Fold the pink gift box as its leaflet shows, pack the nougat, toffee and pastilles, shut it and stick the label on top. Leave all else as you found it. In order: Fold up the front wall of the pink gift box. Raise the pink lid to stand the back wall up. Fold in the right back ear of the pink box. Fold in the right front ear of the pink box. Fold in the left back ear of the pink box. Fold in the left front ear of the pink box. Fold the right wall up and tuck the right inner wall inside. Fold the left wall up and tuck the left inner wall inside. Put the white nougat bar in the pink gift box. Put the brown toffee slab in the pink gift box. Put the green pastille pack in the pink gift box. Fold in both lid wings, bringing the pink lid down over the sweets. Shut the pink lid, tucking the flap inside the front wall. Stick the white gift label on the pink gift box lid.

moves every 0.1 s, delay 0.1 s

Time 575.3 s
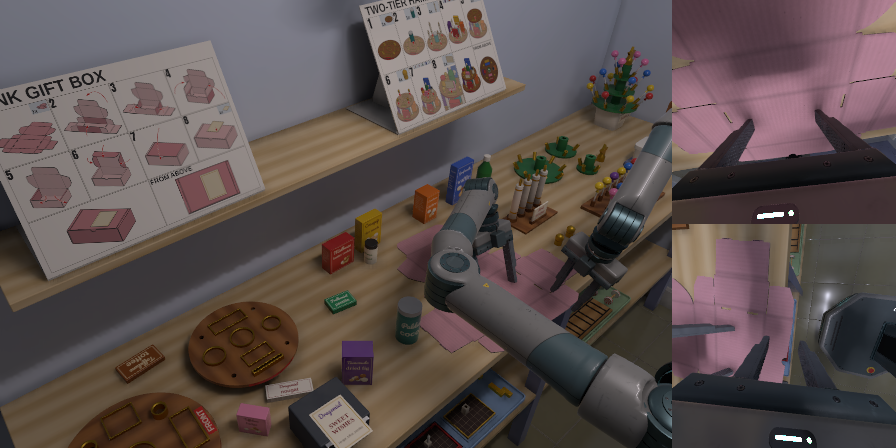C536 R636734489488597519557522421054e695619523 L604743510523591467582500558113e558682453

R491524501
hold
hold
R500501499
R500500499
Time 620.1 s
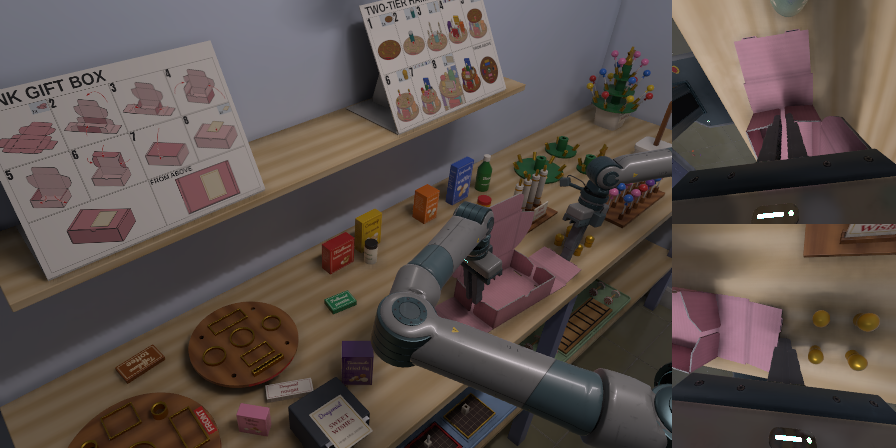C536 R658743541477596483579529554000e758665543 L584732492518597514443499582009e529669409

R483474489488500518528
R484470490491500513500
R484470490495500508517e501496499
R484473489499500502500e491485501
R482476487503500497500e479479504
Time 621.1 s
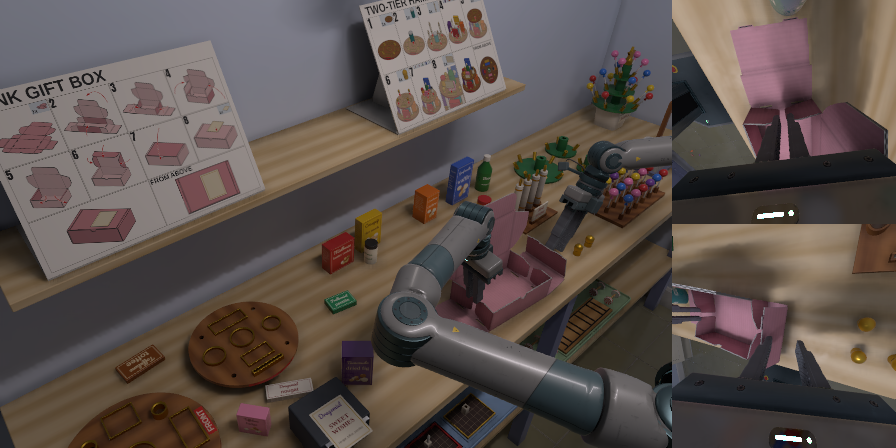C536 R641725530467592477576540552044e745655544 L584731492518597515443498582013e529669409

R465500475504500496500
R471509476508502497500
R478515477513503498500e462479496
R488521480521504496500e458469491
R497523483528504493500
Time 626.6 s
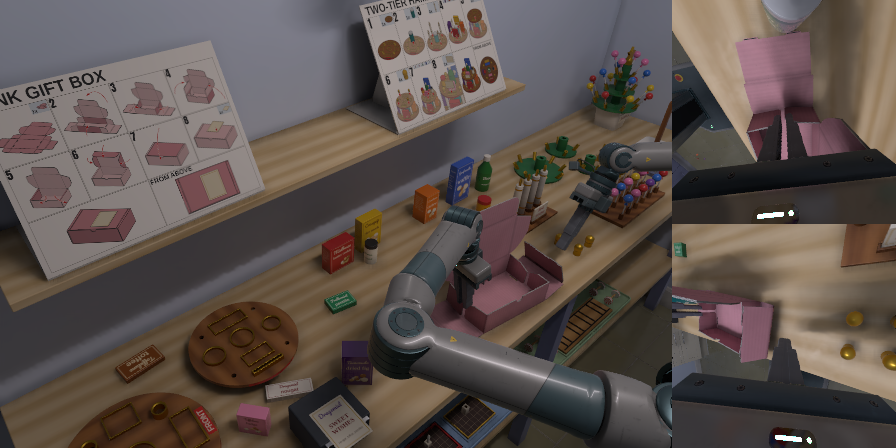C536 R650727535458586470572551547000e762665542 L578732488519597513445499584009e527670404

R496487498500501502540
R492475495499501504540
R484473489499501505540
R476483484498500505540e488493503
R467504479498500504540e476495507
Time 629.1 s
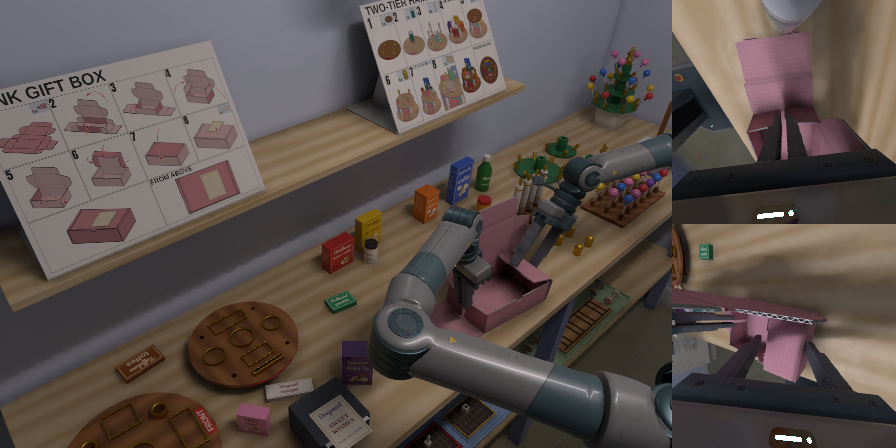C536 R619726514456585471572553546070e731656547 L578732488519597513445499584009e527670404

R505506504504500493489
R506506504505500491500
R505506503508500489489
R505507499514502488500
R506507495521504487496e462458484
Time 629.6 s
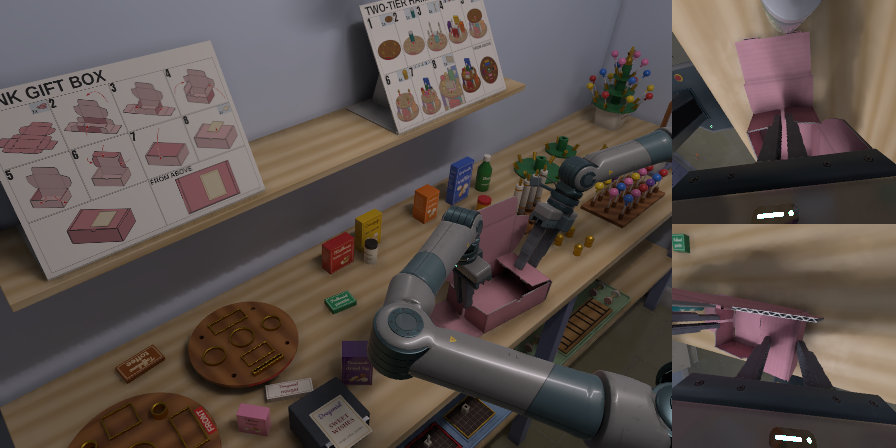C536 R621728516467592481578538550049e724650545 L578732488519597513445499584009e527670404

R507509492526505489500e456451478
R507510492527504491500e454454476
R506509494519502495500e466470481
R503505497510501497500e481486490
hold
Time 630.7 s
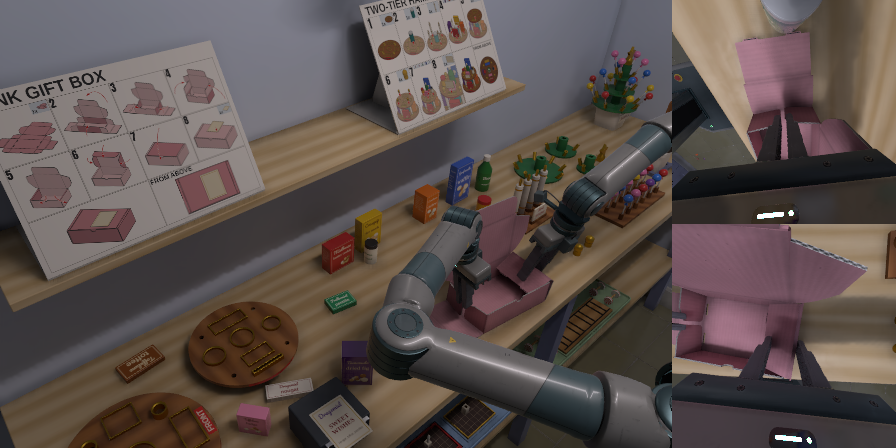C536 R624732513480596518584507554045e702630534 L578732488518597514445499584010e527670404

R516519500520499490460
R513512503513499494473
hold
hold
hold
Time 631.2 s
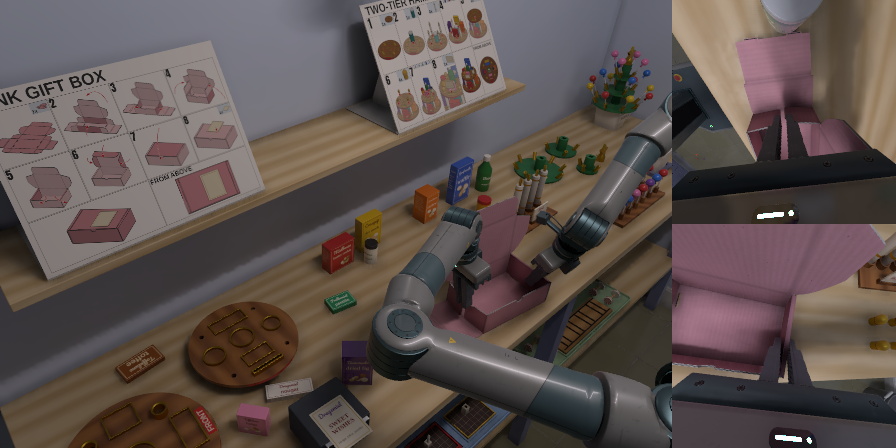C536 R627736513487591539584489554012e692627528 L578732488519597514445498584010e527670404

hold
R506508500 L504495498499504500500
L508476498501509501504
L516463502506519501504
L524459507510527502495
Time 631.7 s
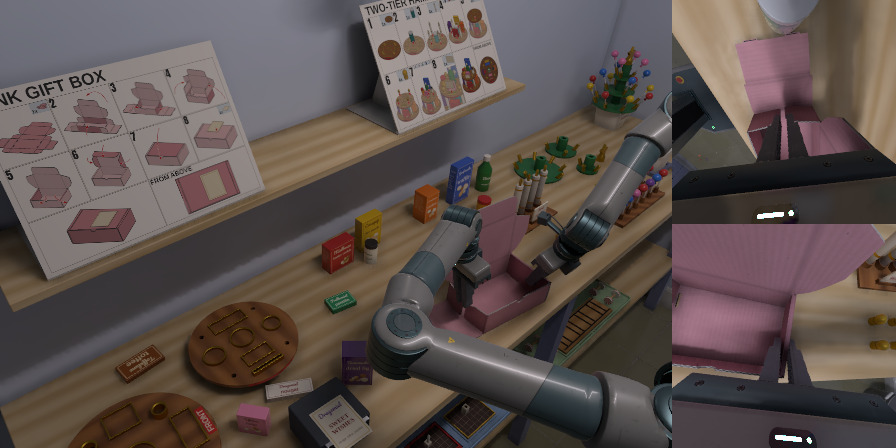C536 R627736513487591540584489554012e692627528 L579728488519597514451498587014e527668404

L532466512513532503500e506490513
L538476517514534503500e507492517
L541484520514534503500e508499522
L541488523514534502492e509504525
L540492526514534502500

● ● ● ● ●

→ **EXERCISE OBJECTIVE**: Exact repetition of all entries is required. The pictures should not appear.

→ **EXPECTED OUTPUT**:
Fold the pink gift box as its leaflet shows, pack the nougat, toffee and pastilles, shut it and stick the label on top. Leave all else as you found it. In order: Fold up the front wall of the pink gift box. Raise the pink lid to stand the back wall up. Fold in the right back ear of the pink box. Fold in the right front ear of the pink box. Fold in the left back ear of the pink box. Fold in the left front ear of the pink box. Fold the right wall up and tuck the right inner wall inside. Fold the left wall up and tuck the left inner wall inside. Put the white nougat bar in the pink gift box. Put the brown toffee slab in the pink gift box. Put the green pastille pack in the pink gift box. Fold in both lid wings, bringing the pink lid down over the sweets. Shut the pink lid, tucking the flap inside the front wall. Stick the white gift label on the pink gift box lid.

moves every 0.1 s, delay 0.1 s

Time 575.3 s
C536 R636734489488597519557522421054e695619523 L604743510523591467582500558113e558682453

R491524501
hold
hold
R500501499
R500500499
Time 620.1 s
C536 R658743541477596483579529554000e758665543 L584732492518597514443499582009e529669409

R483474489488500518528
R484470490491500513500
R484470490495500508517e501496499
R484473489499500502500e491485501
R482476487503500497500e479479504
Time 621.1 s
C536 R641725530467592477576540552044e745655544 L584731492518597515443498582013e529669409

R465500475504500496500
R471509476508502497500
R478515477513503498500e462479496
R488521480521504496500e458469491
R497523483528504493500
Time 626.6 s
C536 R650727535458586470572551547000e762665542 L578732488519597513445499584009e527670404

R496487498500501502540
R492475495499501504540
R484473489499501505540
R476483484498500505540e488493503
R467504479498500504540e476495507
Time 629.1 s
C536 R619726514456585471572553546070e731656547 L578732488519597513445499584009e527670404

R505506504504500493489
R506506504505500491500
R505506503508500489489
R505507499514502488500
R506507495521504487496e462458484
Time 629.6 s
C536 R621728516467592481578538550049e724650545 L578732488519597513445499584009e527670404

R507509492526505489500e456451478
R507510492527504491500e454454476
R506509494519502495500e466470481
R503505497510501497500e481486490
hold
Time 630.7 s
C536 R624732513480596518584507554045e702630534 L578732488518597514445499584010e527670404

R516519500520499490460
R513512503513499494473
hold
hold
hold
Time 631.2 s
C536 R627736513487591539584489554012e692627528 L578732488519597514445498584010e527670404

hold
R506508500 L504495498499504500500
L508476498501509501504
L516463502506519501504
L524459507510527502495
Time 631.7 s
C536 R627736513487591540584489554012e692627528 L579728488519597514451498587014e527668404

L532466512513532503500e506490513
L538476517514534503500e507492517
L541484520514534503500e508499522
L541488523514534502492e509504525
L540492526514534502500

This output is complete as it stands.